Another common misconception about helicopters, is that they are mechanically complicated, hard to set up, and unreliable.  Just as with the idea that they are hard to fly, this was true in the past, but things have changed.

I will reuse this image of the Thunder Tiger Raptor 30, showing an old fashioned mechanical swashplate mixing system, along with a flybar stabilization system.  Admittedly, there is a LOT going on here.  These machines required much skill to assemble and maintain.  And there were a lot of potential failure points.

But a lot has changed since then.  Computerized radios and electronic stabilization have removed the need for much of this.  Today’s helicopters, have direct to swash servo control, and flybarless heads.  This not only makes the machines easier to built and set up, but every part removed, is one less part which can potentially fail, or require maintenance.  Furthermore, simpler construction has made the powertrain and control systems much more compact.

The Procyon design, takes this to another level, never before seen in a large UAV helicopter.  Simplicity and low parts count was one of the primary design goals.  Along with ruggedness and reliability.  Here, we will present the CAD model of all of the moving parts of the Procyon 800E.  This is it, all the moving parts associated with the main rotor system.

Here, you can see the main motor with a pulley installed, and a single-stage belt drive to the main gear.  There is a fixed idler pulley, and belt tension is simply set by sliding the main motor on it’s mount. There is a one-way auto-rotation bearing between the main pulley and the main shaft.  On the control side, you have 3 servos, with direct control linkages to the swashplate.  There are two swash driver arms, and then the pitch control links to the main grips.

That’s it.  That’s all there is.

One thing that you may notice is missing, is the tail rotor drive.  This has been completely eliminated.  The Procyon 800E features a direct drive tail rotor system, where all the moving parts are shown here:

Here, you can see the direct drive motor, the exact same component as any multirotor would use.  In this case it has a longer shaft with the tail rotor directly mounted.  You can also see the rudder servo, linkage, and the pitch slider mechanism which articulates the blades to change their pitch.  Again, there are very few parts here, and very easy to understand.
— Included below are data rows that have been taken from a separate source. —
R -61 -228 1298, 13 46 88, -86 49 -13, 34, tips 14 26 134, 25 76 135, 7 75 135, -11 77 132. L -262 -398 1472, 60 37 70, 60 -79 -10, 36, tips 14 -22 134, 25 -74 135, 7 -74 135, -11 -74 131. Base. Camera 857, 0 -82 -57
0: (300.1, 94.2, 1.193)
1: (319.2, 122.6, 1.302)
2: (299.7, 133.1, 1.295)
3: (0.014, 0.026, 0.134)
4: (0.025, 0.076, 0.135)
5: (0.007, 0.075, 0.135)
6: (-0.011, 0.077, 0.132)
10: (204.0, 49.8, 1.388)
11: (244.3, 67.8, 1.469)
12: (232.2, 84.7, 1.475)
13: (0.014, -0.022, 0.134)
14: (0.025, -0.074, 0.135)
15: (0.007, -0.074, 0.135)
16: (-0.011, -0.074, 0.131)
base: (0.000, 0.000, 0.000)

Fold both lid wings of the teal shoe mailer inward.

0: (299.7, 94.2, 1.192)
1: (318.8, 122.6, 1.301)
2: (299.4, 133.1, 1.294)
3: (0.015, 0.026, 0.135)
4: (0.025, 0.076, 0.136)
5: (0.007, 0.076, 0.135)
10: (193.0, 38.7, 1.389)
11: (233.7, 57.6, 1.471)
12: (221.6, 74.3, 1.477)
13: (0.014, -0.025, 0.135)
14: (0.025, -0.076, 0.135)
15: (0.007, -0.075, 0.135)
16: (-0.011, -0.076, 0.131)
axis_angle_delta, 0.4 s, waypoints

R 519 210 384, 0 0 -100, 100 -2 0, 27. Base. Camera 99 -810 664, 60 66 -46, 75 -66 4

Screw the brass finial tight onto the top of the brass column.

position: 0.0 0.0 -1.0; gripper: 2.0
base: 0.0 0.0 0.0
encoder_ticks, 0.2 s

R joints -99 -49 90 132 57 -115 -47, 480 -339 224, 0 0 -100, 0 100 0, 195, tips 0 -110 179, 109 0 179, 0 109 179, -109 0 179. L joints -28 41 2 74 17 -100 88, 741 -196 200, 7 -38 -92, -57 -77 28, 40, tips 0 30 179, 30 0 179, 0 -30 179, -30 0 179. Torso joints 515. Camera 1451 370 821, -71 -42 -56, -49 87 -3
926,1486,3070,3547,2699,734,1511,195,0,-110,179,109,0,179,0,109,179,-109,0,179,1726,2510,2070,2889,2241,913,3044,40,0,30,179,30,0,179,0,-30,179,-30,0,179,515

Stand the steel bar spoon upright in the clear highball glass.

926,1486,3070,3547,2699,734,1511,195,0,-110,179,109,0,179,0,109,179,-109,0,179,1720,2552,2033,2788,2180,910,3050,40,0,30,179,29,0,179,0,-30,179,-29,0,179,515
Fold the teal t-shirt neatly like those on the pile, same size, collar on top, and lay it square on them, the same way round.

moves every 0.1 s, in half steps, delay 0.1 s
There are components which should be inspected regularly, as you would with any helicopter, but there are just far fewer of them.  Mainly the linkages, head and tail blade grips, swashplate, and the few bolts holding it all together.  Only a few bearings, 3 on the tail shaft, and 3 on the main shaft.  Main belt tension should be checked periodically, but there is no tail belt tension to be checked and adjusted with every temperature change.

As you can see, modern helicopters are not that scary anymore.  They are still more complicated than a quadcopter, and require some training to operate and maintain. But this is easily paid back by virtue of their superior flight characteristics.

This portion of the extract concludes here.